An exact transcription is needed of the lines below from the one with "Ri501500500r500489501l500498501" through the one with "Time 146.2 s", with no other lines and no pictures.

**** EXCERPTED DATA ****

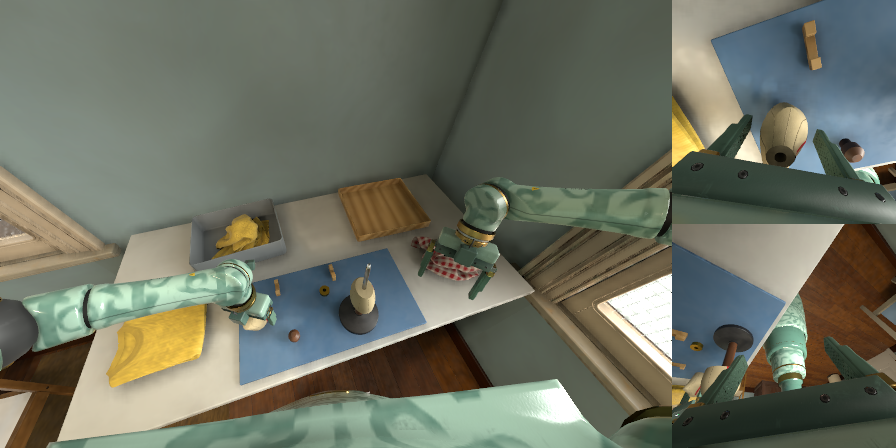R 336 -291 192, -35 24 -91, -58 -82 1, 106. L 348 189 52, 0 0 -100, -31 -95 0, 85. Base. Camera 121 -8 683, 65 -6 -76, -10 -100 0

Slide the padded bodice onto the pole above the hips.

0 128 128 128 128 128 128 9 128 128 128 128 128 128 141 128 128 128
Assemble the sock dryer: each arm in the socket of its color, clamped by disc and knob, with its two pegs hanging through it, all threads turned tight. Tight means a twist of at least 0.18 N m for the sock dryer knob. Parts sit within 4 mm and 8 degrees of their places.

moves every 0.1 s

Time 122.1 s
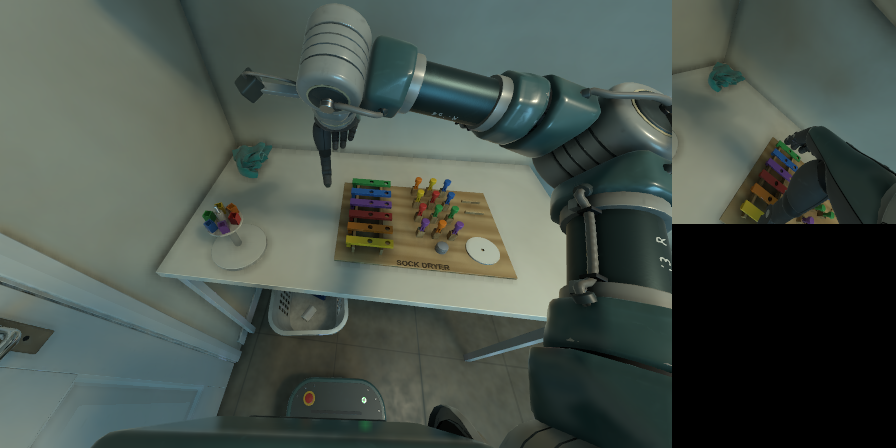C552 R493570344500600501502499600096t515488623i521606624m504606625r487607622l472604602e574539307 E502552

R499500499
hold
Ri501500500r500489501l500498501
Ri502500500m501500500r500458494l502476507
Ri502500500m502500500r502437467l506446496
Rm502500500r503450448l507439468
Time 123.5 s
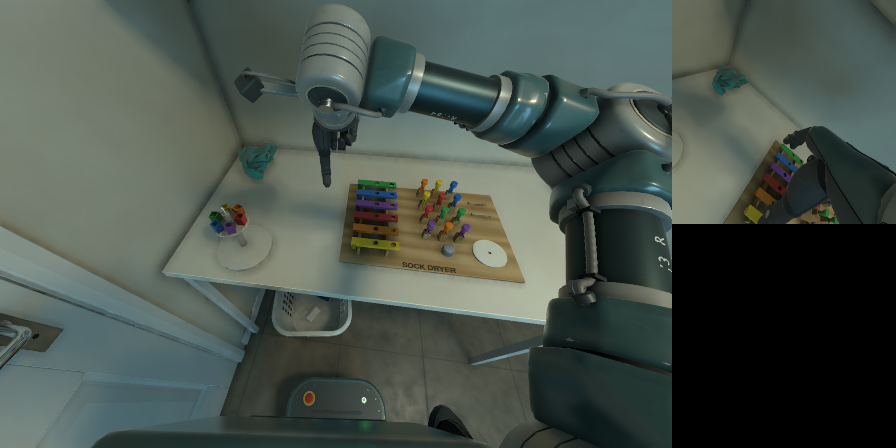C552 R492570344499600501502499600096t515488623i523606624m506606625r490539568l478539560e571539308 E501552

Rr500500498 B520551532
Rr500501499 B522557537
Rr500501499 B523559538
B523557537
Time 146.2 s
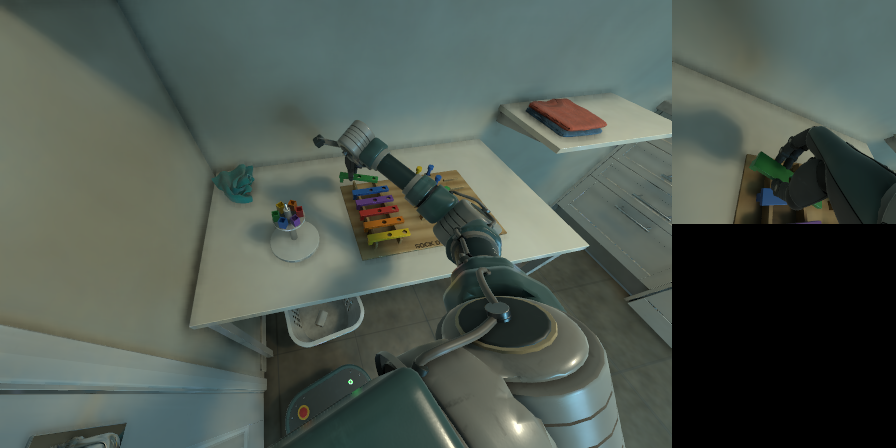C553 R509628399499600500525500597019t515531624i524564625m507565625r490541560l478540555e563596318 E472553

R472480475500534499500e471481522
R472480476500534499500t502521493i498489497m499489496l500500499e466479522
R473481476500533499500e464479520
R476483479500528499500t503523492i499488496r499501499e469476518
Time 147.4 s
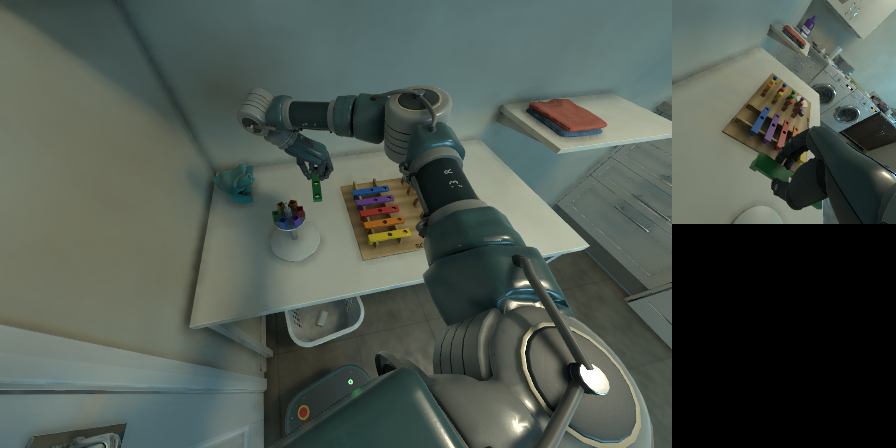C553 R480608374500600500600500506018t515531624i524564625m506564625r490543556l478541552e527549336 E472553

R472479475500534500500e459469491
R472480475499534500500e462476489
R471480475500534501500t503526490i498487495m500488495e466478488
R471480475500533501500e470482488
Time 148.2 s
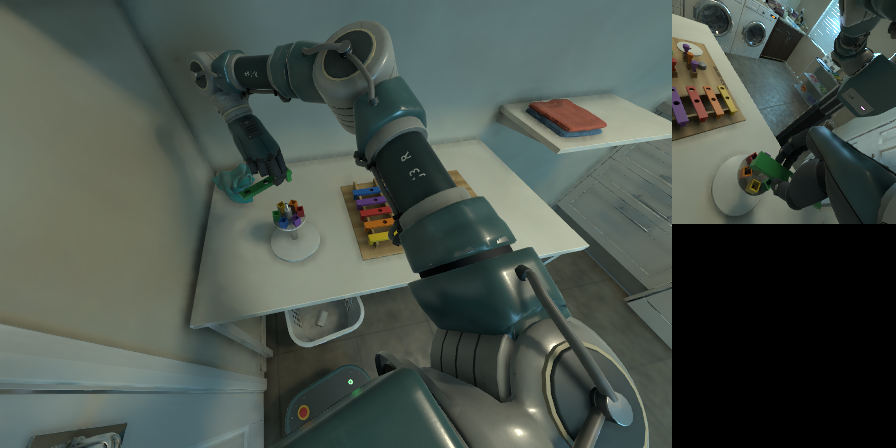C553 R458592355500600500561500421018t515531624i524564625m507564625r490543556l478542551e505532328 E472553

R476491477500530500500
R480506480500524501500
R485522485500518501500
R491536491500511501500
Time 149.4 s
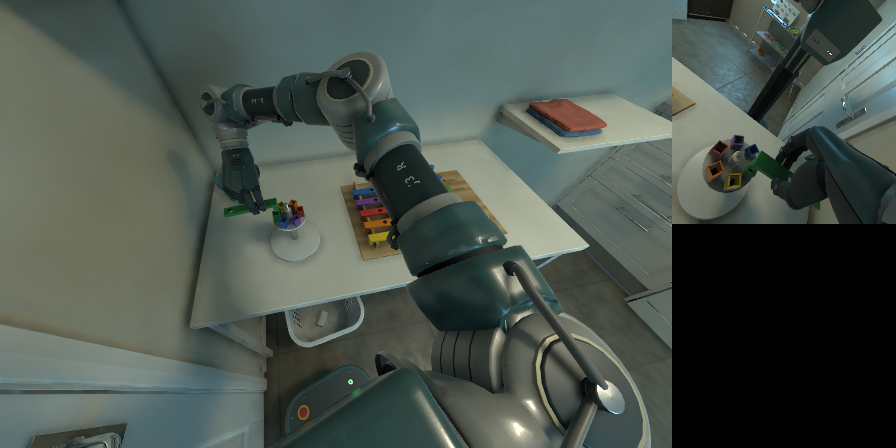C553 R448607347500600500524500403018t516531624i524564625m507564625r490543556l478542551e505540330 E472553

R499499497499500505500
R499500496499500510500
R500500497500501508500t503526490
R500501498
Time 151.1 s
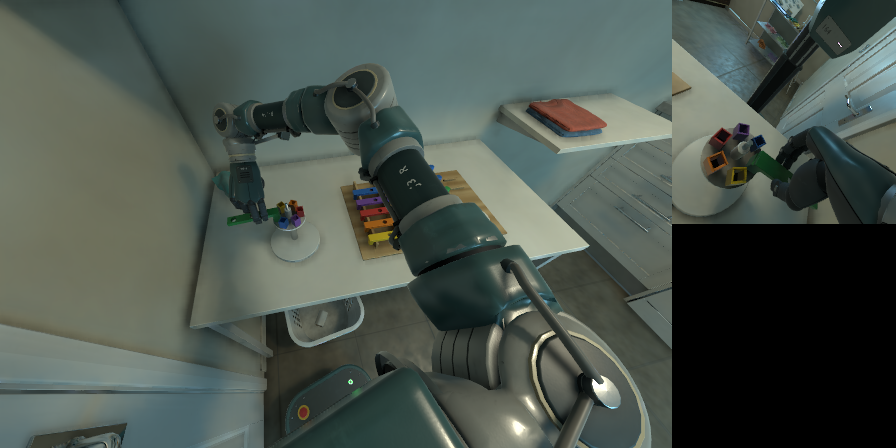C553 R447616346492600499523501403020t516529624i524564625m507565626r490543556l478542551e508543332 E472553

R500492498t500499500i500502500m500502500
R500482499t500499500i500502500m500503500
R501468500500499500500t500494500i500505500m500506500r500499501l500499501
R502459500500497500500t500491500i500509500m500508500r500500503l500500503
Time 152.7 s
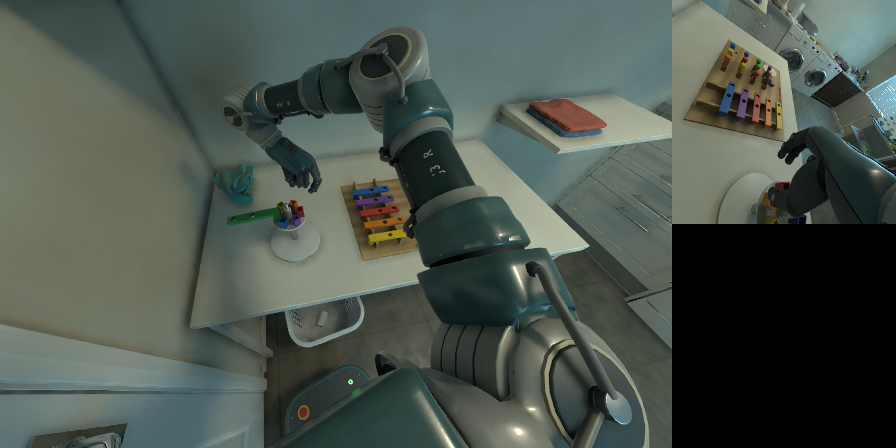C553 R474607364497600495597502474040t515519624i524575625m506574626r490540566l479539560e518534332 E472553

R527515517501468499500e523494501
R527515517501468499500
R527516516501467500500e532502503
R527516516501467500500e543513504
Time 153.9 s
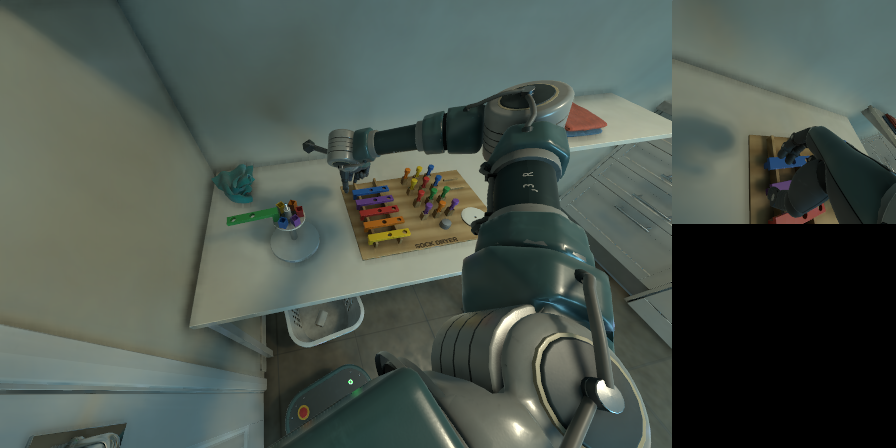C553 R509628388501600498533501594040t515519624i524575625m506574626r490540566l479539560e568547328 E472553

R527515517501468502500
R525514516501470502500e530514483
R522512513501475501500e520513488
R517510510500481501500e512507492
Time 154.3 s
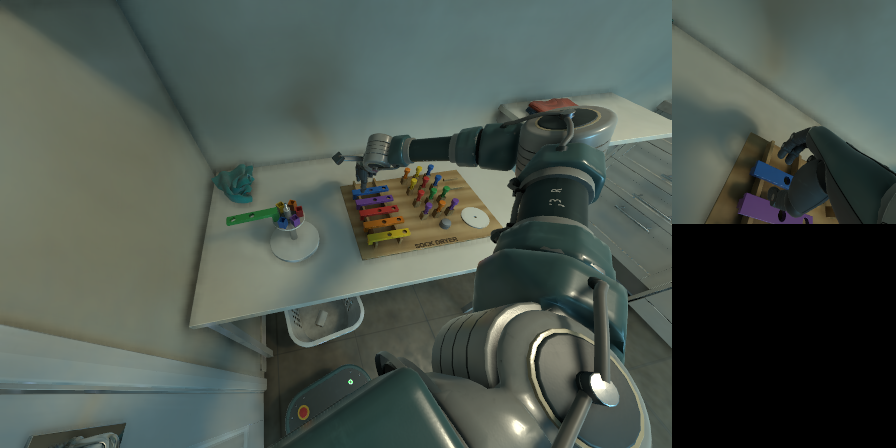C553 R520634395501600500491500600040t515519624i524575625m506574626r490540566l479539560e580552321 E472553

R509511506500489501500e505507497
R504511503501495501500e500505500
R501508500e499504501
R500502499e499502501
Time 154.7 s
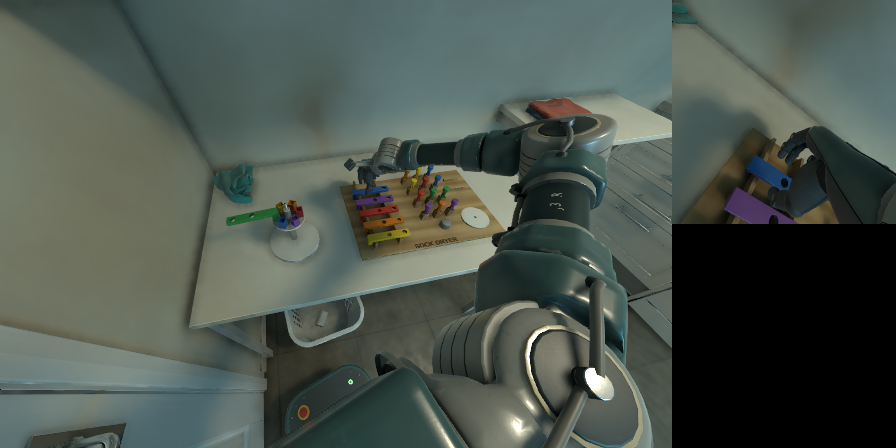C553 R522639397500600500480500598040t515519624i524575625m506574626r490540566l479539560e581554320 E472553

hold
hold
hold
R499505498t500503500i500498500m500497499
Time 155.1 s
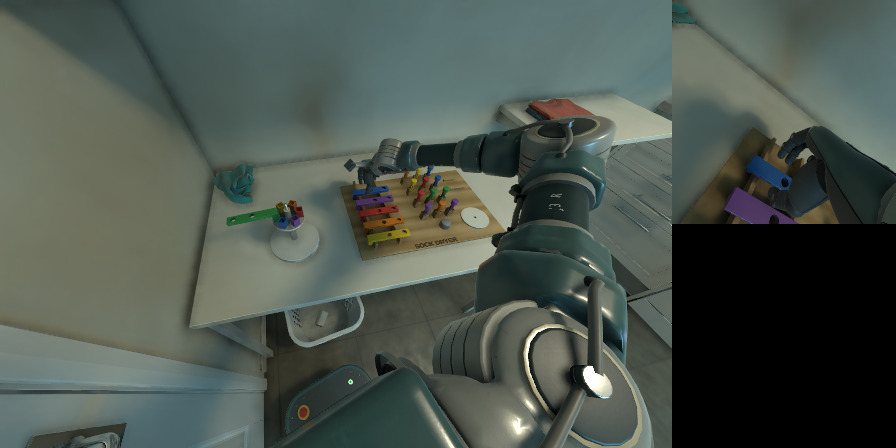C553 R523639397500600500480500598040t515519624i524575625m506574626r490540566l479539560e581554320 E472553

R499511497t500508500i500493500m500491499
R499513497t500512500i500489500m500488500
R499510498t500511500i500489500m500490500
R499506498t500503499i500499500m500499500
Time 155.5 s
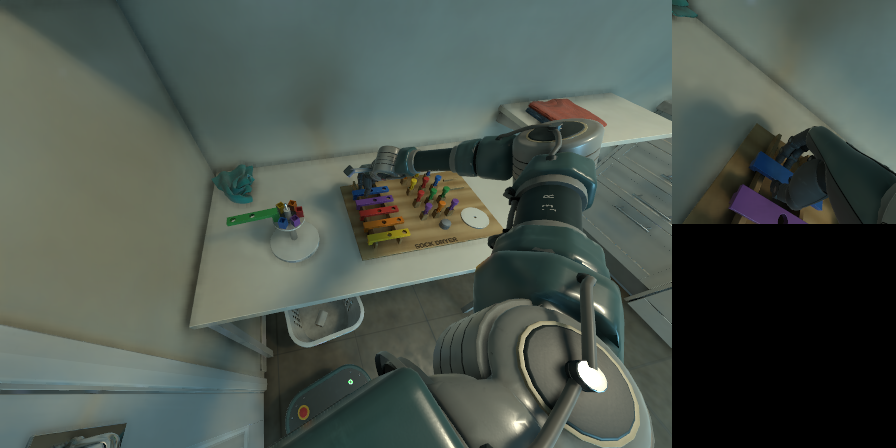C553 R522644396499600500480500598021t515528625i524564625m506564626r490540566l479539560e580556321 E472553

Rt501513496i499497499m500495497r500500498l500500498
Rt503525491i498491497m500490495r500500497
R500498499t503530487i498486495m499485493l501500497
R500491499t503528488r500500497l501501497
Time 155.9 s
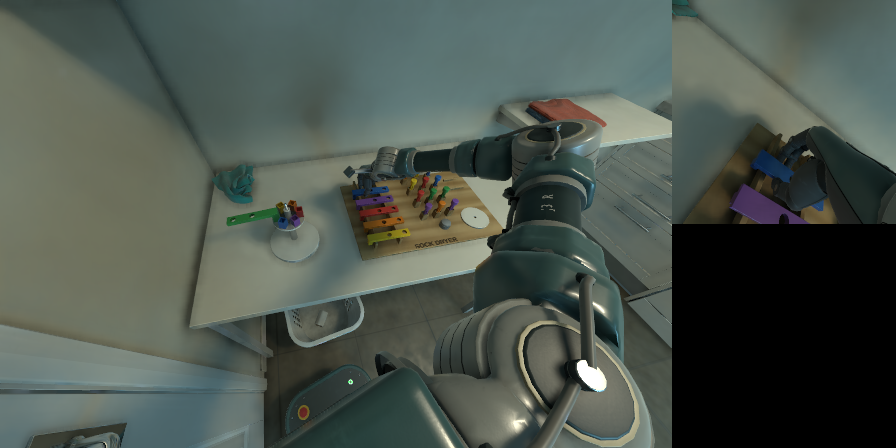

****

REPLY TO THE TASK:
Ri501500500r500489501l500498501
Ri502500500m501500500r500458494l502476507
Ri502500500m502500500r502437467l506446496
Rm502500500r503450448l507439468
Time 123.5 s
C552 R492570344499600501502499600096t515488623i523606624m506606625r490539568l478539560e571539308 E501552

Rr500500498 B520551532
Rr500501499 B522557537
Rr500501499 B523559538
B523557537
Time 146.2 s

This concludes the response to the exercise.